Bestuurders die weten dat hun administratie technische fouten bevat zonder daar iets aan te doen, riskeren aansprakelijk te worden gesteld.
Een bv heeft een deel van de maanden augustus 2012 en mei tot en met november 2013 aangiften loonheffingen ingediend, maar de verschuldigde bedragen niet betaald. Daarop legt de Belastingdienst deze bv naheffingsaanslagen loonheffingen op, die deels onbetaald blijven. Daarnaast blijkt tijdens een onderzoek dat de bv over de jaren 2012 en 2013 per saldo omzetbelasting was verschuldigd terwijl zij over beide jaren om een teruggaaf heeft verzocht. De inspecteur legt de bv daarom naheffingsaanslagen btw op, die eveneens onbetaald blijven. Nadat de bv uiteindelijk failliet gaat, stelt de ontvanger van de belastingen de bestuurders van de bv aansprakelijk voor de onbetaalde belastingschulden. De bestuurders gaan in beroep tegen deze aansprakelijkstelling. Rechtbank Gelderland stelt hen gedeeltelijk in het gelijk.

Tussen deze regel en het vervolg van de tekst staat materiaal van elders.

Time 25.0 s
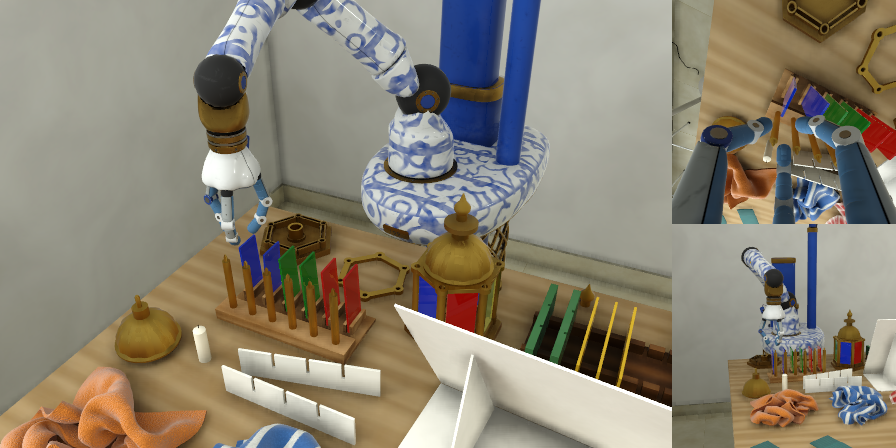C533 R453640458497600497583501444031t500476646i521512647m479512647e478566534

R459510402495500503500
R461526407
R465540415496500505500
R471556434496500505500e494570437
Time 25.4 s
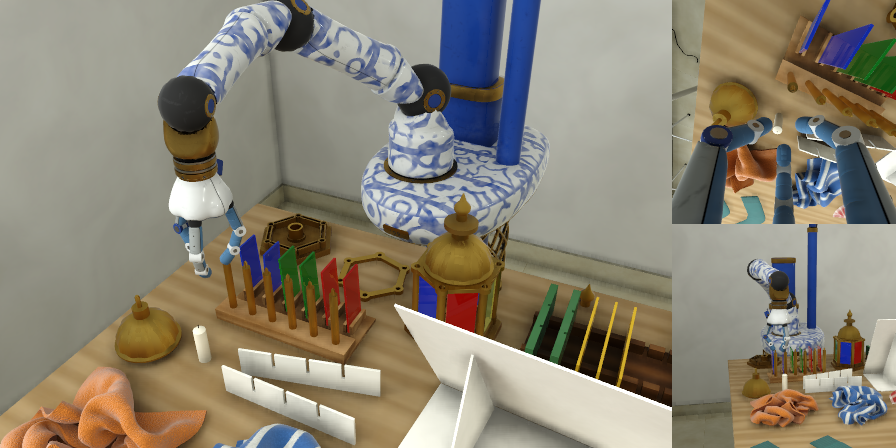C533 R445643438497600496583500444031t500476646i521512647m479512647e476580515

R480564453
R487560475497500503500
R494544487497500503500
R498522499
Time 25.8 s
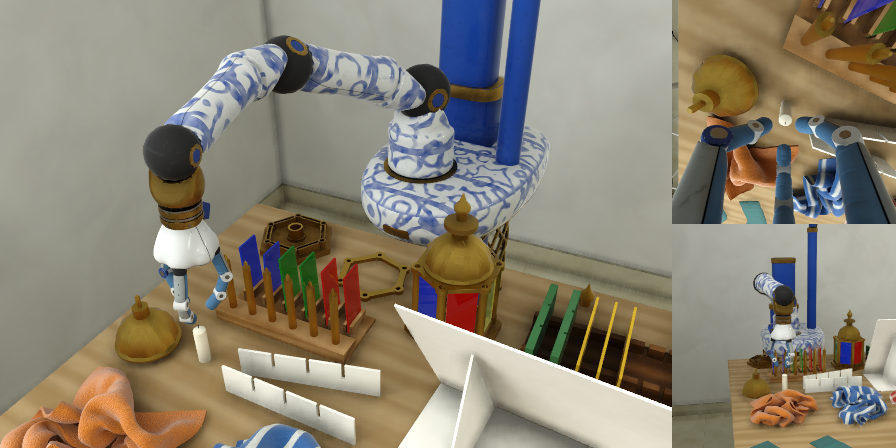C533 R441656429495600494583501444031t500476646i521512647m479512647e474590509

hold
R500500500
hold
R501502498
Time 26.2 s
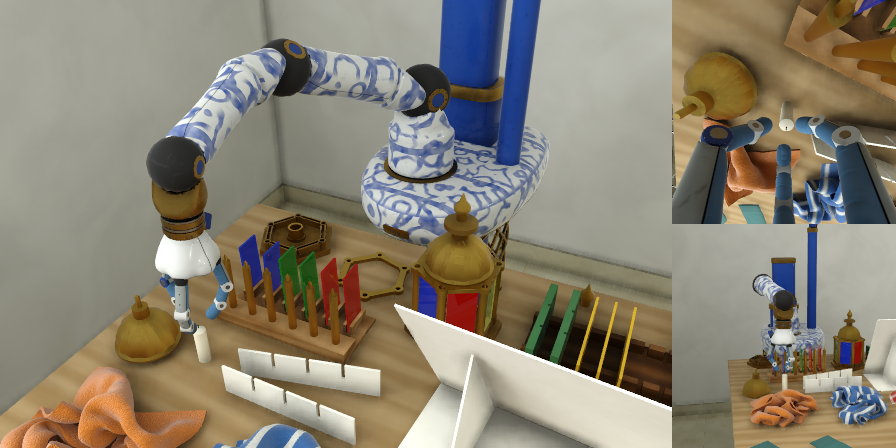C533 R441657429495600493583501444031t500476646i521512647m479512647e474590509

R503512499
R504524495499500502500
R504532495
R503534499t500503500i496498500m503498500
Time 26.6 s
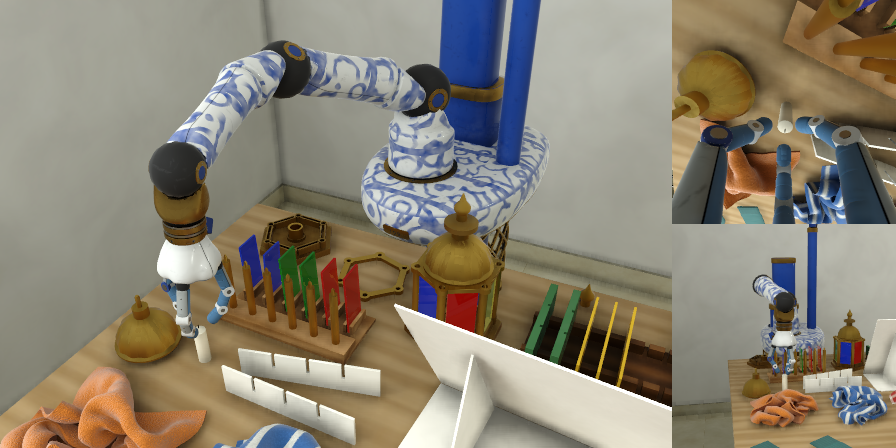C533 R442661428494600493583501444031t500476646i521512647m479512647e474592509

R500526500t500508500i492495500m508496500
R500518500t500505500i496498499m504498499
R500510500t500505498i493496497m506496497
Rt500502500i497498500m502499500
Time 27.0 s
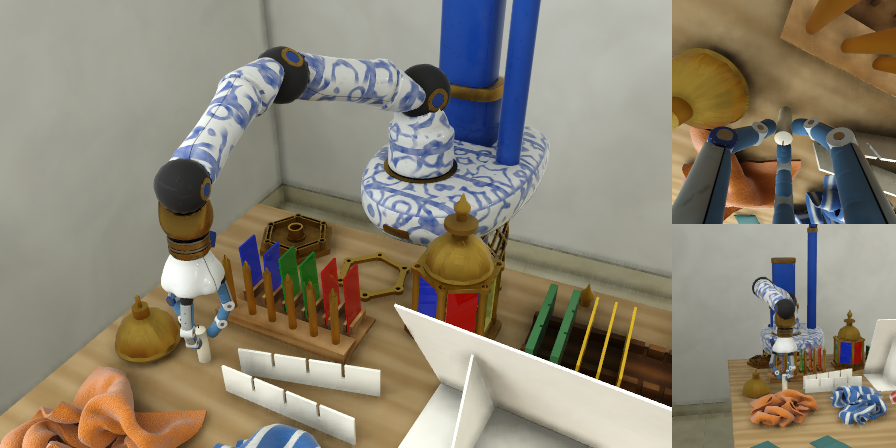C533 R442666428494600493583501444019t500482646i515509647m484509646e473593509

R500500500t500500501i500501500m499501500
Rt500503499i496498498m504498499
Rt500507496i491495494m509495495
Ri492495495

Terechte aansprakelijkstelling voor omzetbelastingschulden
Tijdens de zitting blijkt dat de bv als gevolg van technische fouten in haar administratieve organisatie ten onrechte om btw-teruggaven heeft gevraagd. De bestuurders moeten daarvan op de hoogte zijn geweest. Door niet in te grijpen in de administratie hebben de bestuurders grove schuld aan het te weinig betalen van omzetbelasting. Dit betekent dat geen rechtsgeldige melding van betalingsonmacht mogelijk is. Het uitblijven van deze melding van betalingsonmacht is ook toe te rekenen aan de bestuurders. De rechtbank oordeelt daarom dat de bestuurders in principe terecht aansprakelijk zijn gesteld voor wat betreft de omzetbelastingschulden van de bv. De bestuurders maken echter wel aannemelijk dat de fiscus de omzetbelastingschulden op een te hoog bedrag heeft vastgesteld. De rechtbank verlaagt daarom het bedrag van de aansprakelijkstelling.
Niet aansprakelijk voor loonbelastingschulden
Vervolgens oordeelt de rechtbank dat de bestuurders ten onrechte aansprakelijk zijn gesteld voor de loonbelastingschulden. De betalingsonmacht ten aanzien van de loonheffingen was namelijk tijdig bekend bij de fiscus. Bovendien zeggen de gebreken in de btw-administratie niets over de verschuldigde loonheffingen. De ontvanger maakt niet aannemelijk dat het niet betalen van de loonheffingen is te wijten aan onbehoorlijk bestuur. Daarom vernietigt de rechtbank de aansprakelijkstelling voor zover deze ziet op de loonheffingen.